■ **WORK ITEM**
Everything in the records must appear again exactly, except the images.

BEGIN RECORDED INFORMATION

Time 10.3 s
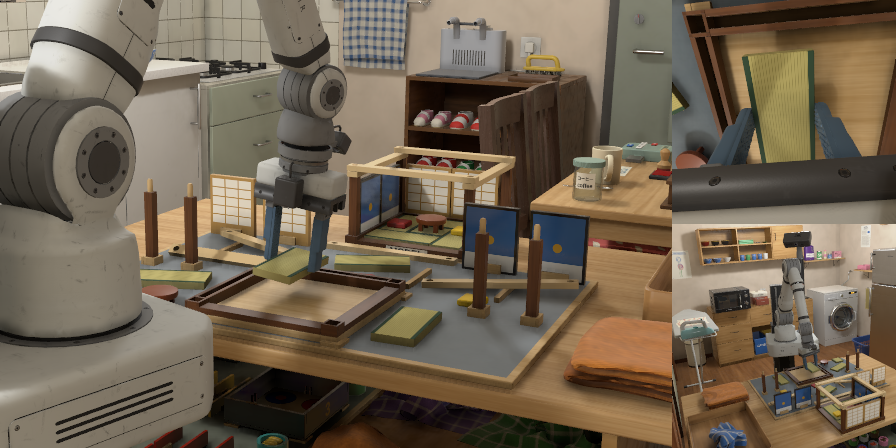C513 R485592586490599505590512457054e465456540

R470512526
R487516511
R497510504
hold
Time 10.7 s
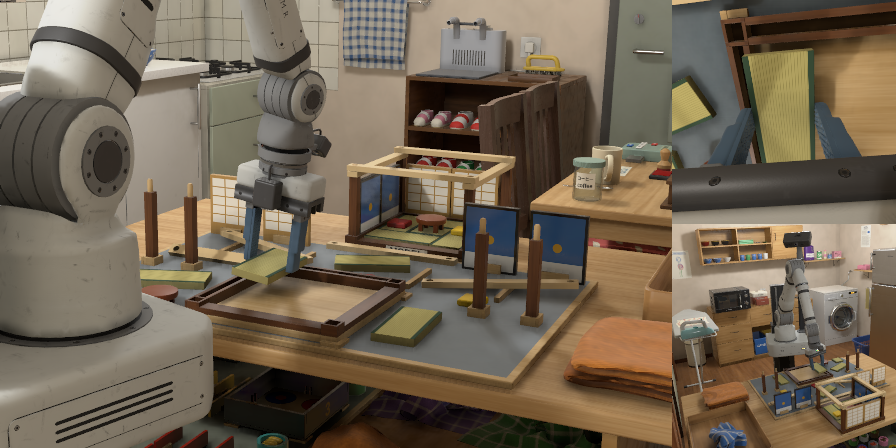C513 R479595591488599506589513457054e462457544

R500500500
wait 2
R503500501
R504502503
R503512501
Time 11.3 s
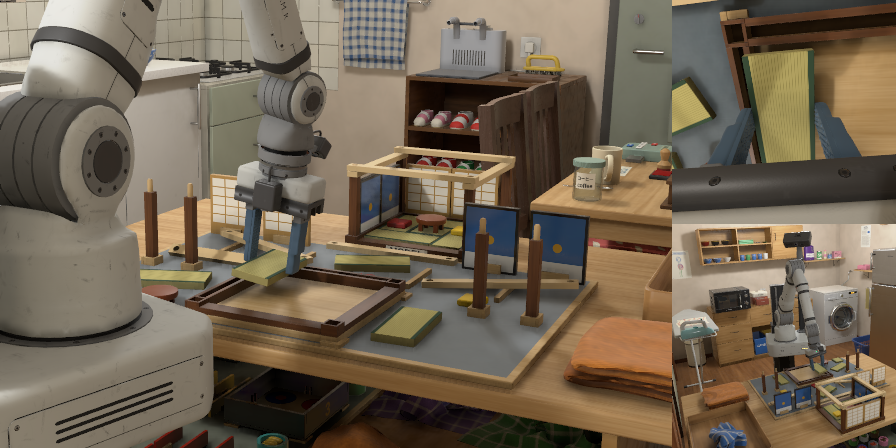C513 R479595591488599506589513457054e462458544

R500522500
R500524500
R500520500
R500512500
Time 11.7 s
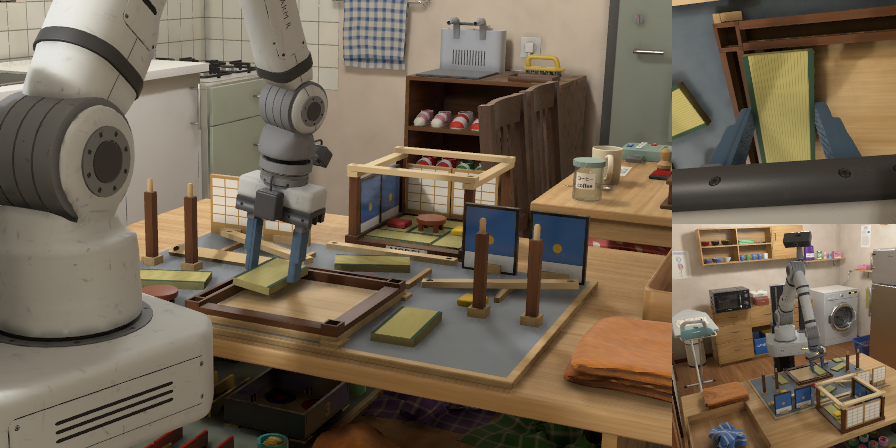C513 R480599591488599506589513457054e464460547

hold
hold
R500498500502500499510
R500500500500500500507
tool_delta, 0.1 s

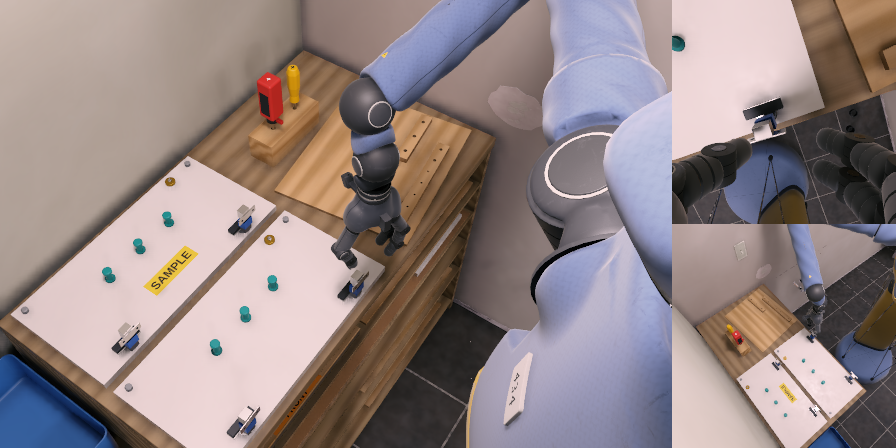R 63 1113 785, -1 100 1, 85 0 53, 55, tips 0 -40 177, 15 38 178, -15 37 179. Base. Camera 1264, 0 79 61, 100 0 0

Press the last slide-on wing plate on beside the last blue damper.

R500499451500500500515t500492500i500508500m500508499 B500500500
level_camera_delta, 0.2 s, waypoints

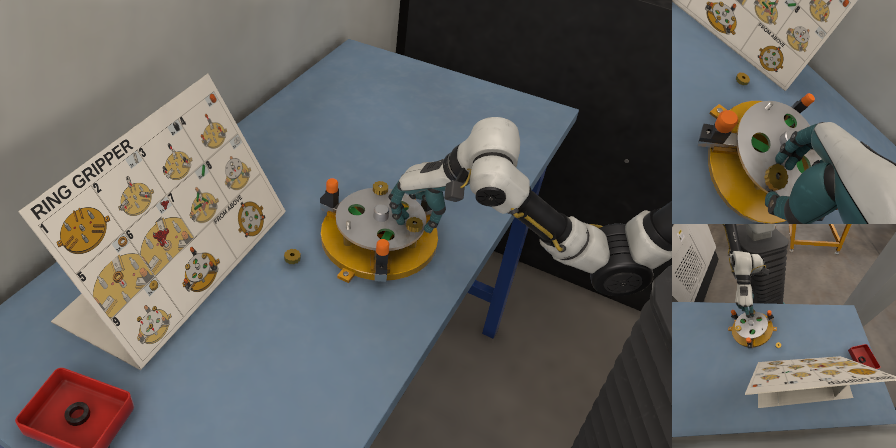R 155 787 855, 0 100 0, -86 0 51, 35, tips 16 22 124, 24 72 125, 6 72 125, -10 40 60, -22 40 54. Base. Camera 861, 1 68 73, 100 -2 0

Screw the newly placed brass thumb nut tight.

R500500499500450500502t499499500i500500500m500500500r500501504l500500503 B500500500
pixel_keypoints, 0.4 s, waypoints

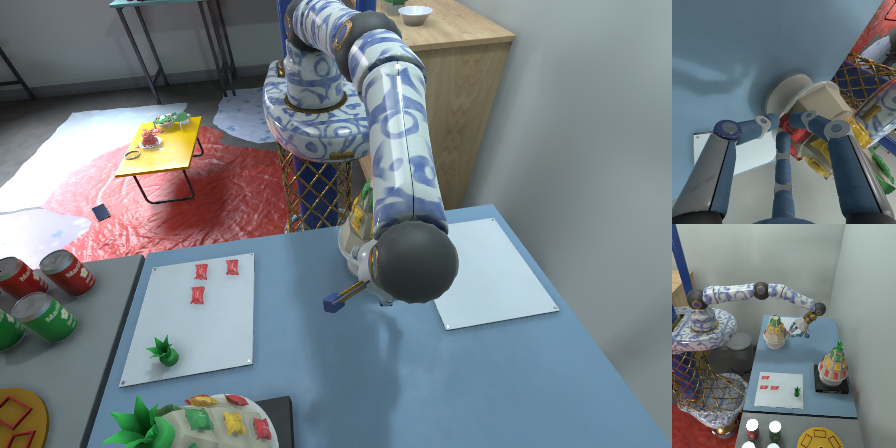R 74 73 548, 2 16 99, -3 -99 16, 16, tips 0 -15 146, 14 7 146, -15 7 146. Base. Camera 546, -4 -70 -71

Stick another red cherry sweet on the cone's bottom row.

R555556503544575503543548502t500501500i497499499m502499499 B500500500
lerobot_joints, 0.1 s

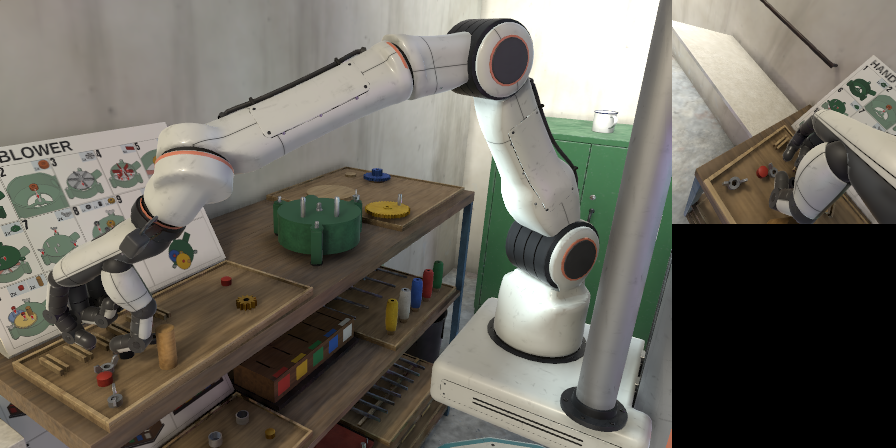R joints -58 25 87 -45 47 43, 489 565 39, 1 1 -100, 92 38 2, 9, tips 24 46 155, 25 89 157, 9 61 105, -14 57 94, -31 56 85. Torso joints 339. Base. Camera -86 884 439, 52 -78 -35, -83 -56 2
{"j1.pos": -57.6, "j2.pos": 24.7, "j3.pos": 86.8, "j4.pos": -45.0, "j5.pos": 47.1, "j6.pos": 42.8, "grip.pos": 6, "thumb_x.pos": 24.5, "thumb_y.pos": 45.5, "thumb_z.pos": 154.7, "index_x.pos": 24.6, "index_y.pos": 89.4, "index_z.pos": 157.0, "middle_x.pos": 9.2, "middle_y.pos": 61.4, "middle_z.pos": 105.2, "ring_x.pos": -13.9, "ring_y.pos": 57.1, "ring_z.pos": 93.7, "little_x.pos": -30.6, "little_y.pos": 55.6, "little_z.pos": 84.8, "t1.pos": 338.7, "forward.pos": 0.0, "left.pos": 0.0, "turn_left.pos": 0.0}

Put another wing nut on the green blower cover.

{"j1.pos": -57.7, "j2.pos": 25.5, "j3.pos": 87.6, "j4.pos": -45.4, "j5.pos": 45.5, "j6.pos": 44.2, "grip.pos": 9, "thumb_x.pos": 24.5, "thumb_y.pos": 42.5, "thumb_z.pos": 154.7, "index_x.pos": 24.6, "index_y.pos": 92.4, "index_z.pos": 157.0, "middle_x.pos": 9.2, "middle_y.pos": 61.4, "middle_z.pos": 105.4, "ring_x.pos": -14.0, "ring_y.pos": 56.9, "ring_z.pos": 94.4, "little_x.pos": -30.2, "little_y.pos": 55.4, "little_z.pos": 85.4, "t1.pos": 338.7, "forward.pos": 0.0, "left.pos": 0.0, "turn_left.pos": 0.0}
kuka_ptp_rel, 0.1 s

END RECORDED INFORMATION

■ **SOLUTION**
Time 10.3 s
C513 R485592586490599505590512457054e465456540

R470512526
R487516511
R497510504
hold
Time 10.7 s
C513 R479595591488599506589513457054e462457544

R500500500
wait 2
R503500501
R504502503
R503512501
Time 11.3 s
C513 R479595591488599506589513457054e462458544

R500522500
R500524500
R500520500
R500512500
Time 11.7 s
C513 R480599591488599506589513457054e464460547

hold
hold
R500498500502500499510
R500500500500500500507
tool_delta, 0.1 s

R 63 1113 785, -1 100 1, 85 0 53, 55, tips 0 -40 177, 15 38 178, -15 37 179. Base. Camera 1264, 0 79 61, 100 0 0

Press the last slide-on wing plate on beside the last blue damper.

R500499451500500500515t500492500i500508500m500508499 B500500500
level_camera_delta, 0.2 s, waypoints

R 155 787 855, 0 100 0, -86 0 51, 35, tips 16 22 124, 24 72 125, 6 72 125, -10 40 60, -22 40 54. Base. Camera 861, 1 68 73, 100 -2 0

Screw the newly placed brass thumb nut tight.

R500500499500450500502t499499500i500500500m500500500r500501504l500500503 B500500500
pixel_keypoints, 0.4 s, waypoints

R 74 73 548, 2 16 99, -3 -99 16, 16, tips 0 -15 146, 14 7 146, -15 7 146. Base. Camera 546, -4 -70 -71

Stick another red cherry sweet on the cone's bottom row.

R555556503544575503543548502t500501500i497499499m502499499 B500500500
lerobot_joints, 0.1 s

R joints -58 25 87 -45 47 43, 489 565 39, 1 1 -100, 92 38 2, 9, tips 24 46 155, 25 89 157, 9 61 105, -14 57 94, -31 56 85. Torso joints 339. Base. Camera -86 884 439, 52 -78 -35, -83 -56 2
{"j1.pos": -57.6, "j2.pos": 24.7, "j3.pos": 86.8, "j4.pos": -45.0, "j5.pos": 47.1, "j6.pos": 42.8, "grip.pos": 6, "thumb_x.pos": 24.5, "thumb_y.pos": 45.5, "thumb_z.pos": 154.7, "index_x.pos": 24.6, "index_y.pos": 89.4, "index_z.pos": 157.0, "middle_x.pos": 9.2, "middle_y.pos": 61.4, "middle_z.pos": 105.2, "ring_x.pos": -13.9, "ring_y.pos": 57.1, "ring_z.pos": 93.7, "little_x.pos": -30.6, "little_y.pos": 55.6, "little_z.pos": 84.8, "t1.pos": 338.7, "forward.pos": 0.0, "left.pos": 0.0, "turn_left.pos": 0.0}

Put another wing nut on the green blower cover.

{"j1.pos": -57.7, "j2.pos": 25.5, "j3.pos": 87.6, "j4.pos": -45.4, "j5.pos": 45.5, "j6.pos": 44.2, "grip.pos": 9, "thumb_x.pos": 24.5, "thumb_y.pos": 42.5, "thumb_z.pos": 154.7, "index_x.pos": 24.6, "index_y.pos": 92.4, "index_z.pos": 157.0, "middle_x.pos": 9.2, "middle_y.pos": 61.4, "middle_z.pos": 105.4, "ring_x.pos": -14.0, "ring_y.pos": 56.9, "ring_z.pos": 94.4, "little_x.pos": -30.2, "little_y.pos": 55.4, "little_z.pos": 85.4, "t1.pos": 338.7, "forward.pos": 0.0, "left.pos": 0.0, "turn_left.pos": 0.0}
kuka_ptp_rel, 0.1 s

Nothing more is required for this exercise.